Pre-1948 welfare provision and healthcare was patchy and lacked uniformity. Back in the nineteenth century, many people joined friendly societies, which allowed members to put money aside for hard times, such as sickness, unemployment, old age and burial provision. Hospitals were often voluntary and survived on philanthropic funding that was prevalent in the Victorian era. The Poor Law offered relief to the most in need and workhouses had their own hospital provision but the conditions and stigma attached to the workhouse was a major drawback. Into the twentieth century the Liberals, led by Lloyd George, instituted a programme of reform that formed the early stages of a welfare state. They introduced a range of initiatives, including the Old Age Pension Act of 1908 and the National Insurance Act of 1911. Local government also provided a wide range of public health-related services, such as school meals and health education and by the 1930s, it included hospital provision, where many of the hospitals that had been run by the Poor Law were incorporated into local authority control.
Health reform accelerated in consequence of wartime experiences, notably World War Two, since there became an overwhelming need for a healthcare system to cope with both military and civilian casualties. As part of plans for post-war reconstruction the wartime coalition government commissioned a review led by William Beveridge. His 1942 report not only covered health, but provided a blueprint on the future of social insurance and a means to provide a cradle to grave system of welfare provision.
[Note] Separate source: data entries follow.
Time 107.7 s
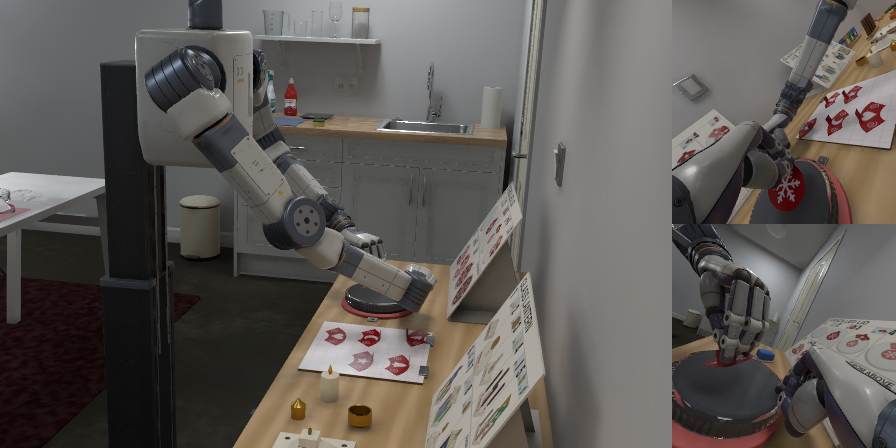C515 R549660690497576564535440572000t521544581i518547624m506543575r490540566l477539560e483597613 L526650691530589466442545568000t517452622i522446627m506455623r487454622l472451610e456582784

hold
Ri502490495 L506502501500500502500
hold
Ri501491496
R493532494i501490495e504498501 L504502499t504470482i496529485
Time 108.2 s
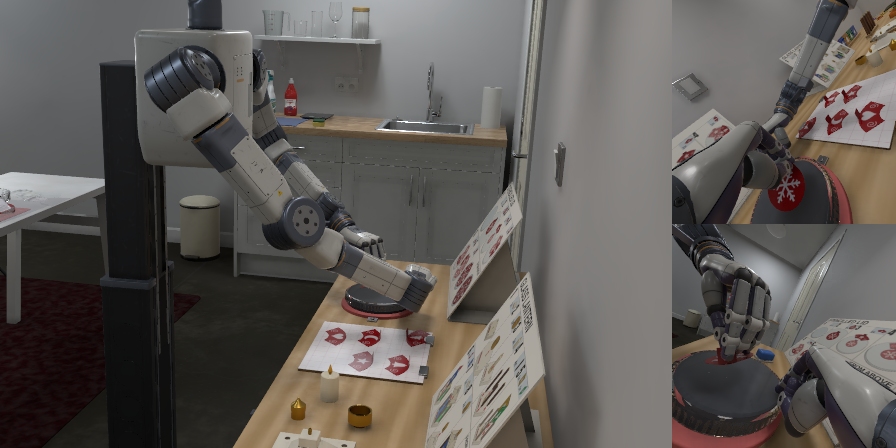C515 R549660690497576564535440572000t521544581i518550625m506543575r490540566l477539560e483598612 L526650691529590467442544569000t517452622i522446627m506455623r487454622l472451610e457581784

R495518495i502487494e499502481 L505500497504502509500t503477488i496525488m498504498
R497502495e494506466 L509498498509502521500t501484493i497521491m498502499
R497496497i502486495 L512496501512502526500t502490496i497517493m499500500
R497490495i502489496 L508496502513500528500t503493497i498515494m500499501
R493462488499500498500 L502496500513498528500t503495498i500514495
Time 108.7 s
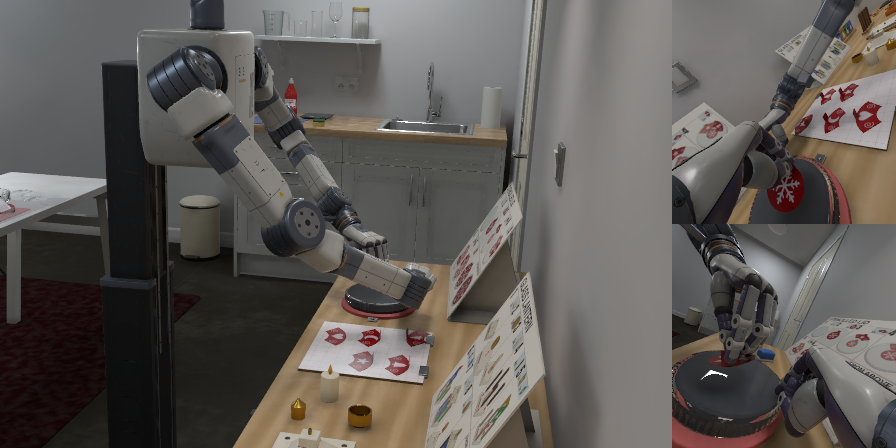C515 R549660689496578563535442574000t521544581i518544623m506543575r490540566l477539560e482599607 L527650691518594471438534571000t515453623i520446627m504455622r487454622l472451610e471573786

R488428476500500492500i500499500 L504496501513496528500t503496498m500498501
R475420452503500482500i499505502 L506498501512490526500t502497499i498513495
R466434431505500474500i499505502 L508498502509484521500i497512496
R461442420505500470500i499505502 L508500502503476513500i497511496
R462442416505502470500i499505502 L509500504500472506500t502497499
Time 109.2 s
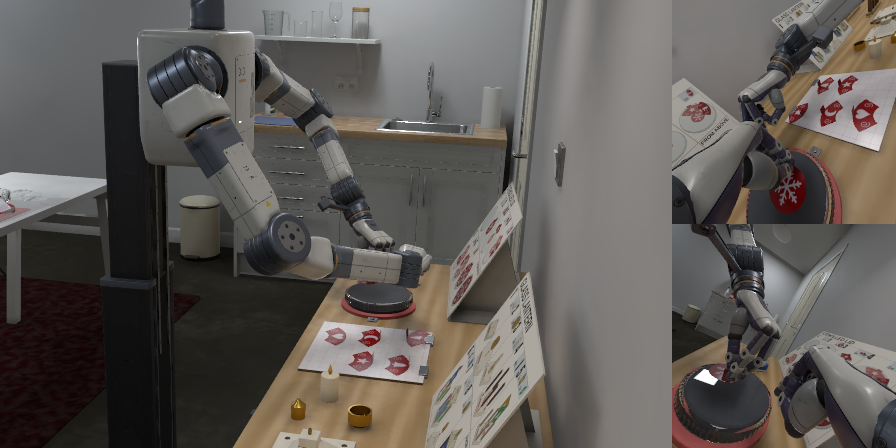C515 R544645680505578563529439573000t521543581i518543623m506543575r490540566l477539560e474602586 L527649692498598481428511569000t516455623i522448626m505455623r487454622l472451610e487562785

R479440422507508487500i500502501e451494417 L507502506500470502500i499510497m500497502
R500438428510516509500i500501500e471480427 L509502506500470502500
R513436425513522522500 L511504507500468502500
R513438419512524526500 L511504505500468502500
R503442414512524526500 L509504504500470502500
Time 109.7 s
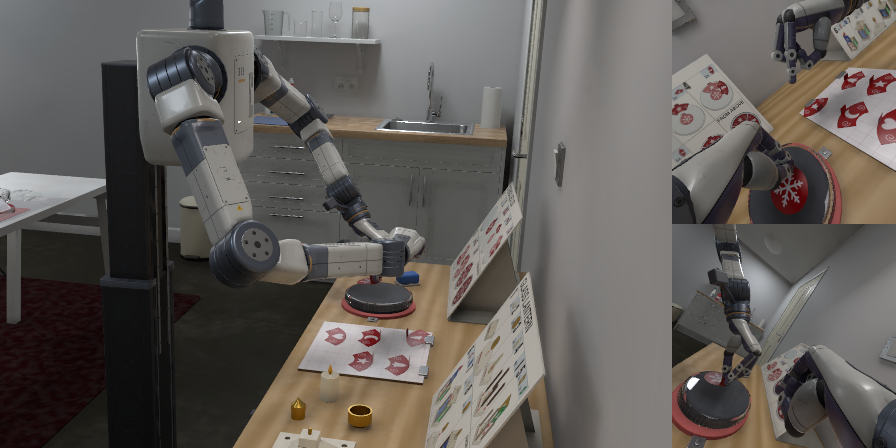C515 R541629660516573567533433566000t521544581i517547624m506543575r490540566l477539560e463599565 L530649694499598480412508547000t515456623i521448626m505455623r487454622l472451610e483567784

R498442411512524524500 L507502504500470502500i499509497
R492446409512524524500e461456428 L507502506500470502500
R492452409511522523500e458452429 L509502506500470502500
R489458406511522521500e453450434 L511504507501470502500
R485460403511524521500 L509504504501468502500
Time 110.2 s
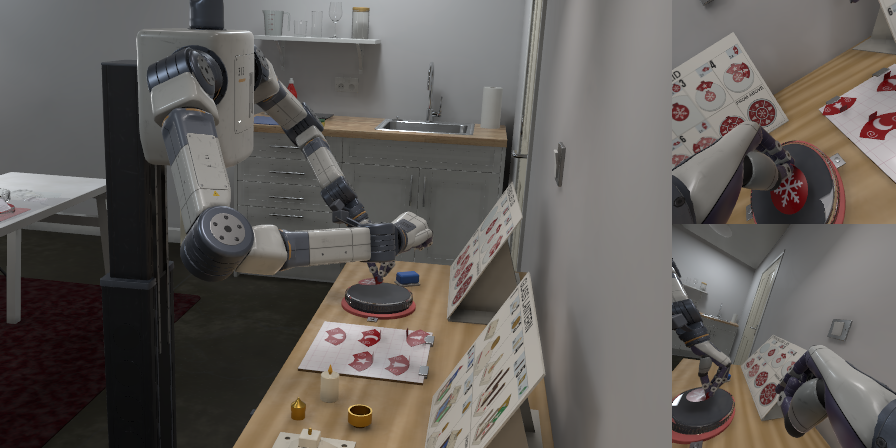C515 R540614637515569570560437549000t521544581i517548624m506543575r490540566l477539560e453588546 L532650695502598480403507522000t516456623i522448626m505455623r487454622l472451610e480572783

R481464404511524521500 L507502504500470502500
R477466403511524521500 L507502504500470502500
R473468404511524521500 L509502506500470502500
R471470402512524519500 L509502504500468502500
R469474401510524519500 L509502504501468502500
In 1946 the National Insurance Act established a more comprehensive provision for unemployment, sickness, maternity and pensions; and the National Health Service Act intended to provide a universal system of health provision, that was free at the point of use and included dental and eye care. The 1945 election brought Labour’s Clement Attlee to power and he began instituting the finding of the Beveridge Report, including development of the National Health Service.
On 5 July 1948, Health Secretary Aneurin (Nye) Bevan officially launched the NHS at the Park Hospital (now Trafford General) in Manchester. It was founded on a number of key principles, though at its heart its mission was to provide a comprehensive service for all, regardless of status. It was a three-level system of health care – hospitals; general practice, dentistry, and opticians; and local authority services managing preventative and community healthcare. In 1958 vaccinations for polio and diphtheria were launched and subsequent immunisation programmes took this preventative medicine further.
The NHS has witnessed some major medical ‘firsts’, including the first UK kidney transplant in 1960; the introduction of the ‘pill’ in the 1960s; the first heart transplant in Britain in 1968; the first ‘test-tube’ baby born in 1978 at Oldham Hospital; and the introduction of MRI scanners in the 1980s. Its remit ever since 1948 has also had a strong emphasis on preventative healthcare. Campaigns on drugs, alcohol, smoking, diet and lifestyle have been both welcomed in attempts at educating to prevent illness and save the NHS money, yet also criticised for creating a nanny state culture. So one debate that continues to resonate is where does individual responsibility for their health end and the State take over?
One of the biggest challenges the NHS has faced is the cost. It very quickly ran into financial problems and even by 1951, just three years after it began, the Government brought in charges for dental work, glasses and prescriptions. This resulted in the resignation of Nye Bevan, who saw this as an erosion of its founding principles. 70 years later this problem continues.
In 2013 NHS England warned of a £30bn funding gap by 2020 and currently the government has to continually provide short-term funding whilst attempting to develop a sustainable long-term financial plan. On 17 June 2018 the government announced a £20 billion boost by 2023 as a birthday present but is being pressed on the sources of this funding and whether it will lead to tax increases. Current funding priorities focus on maintaining Accident and Emergency services in wake of growing demand and seasonal pressures. General Practice services are also under strain, where a more flexible service is expected but with limited resources. Waiting times for diseases such as cancer, and increasing demand for mental health services also add pressure to an already stretched service.
So how does the NHS face the next 70 years and beyond? Its original concept, whilst admirable, is struggling to cope with the demands placed upon it and is in many respects a victim of its own success. The future of the NHS is one of the most contentious political issues of our time and successive attempts at reform have not provided a sustainable solution in providing a universal system of healthcare for over 65 million people with an increasingly older demographic. However, the NHS and the daily dedication of its staff remains one of the nation’s cornerstone institutions and tribute must be paid to all those that have made it such a success over the last 70 years.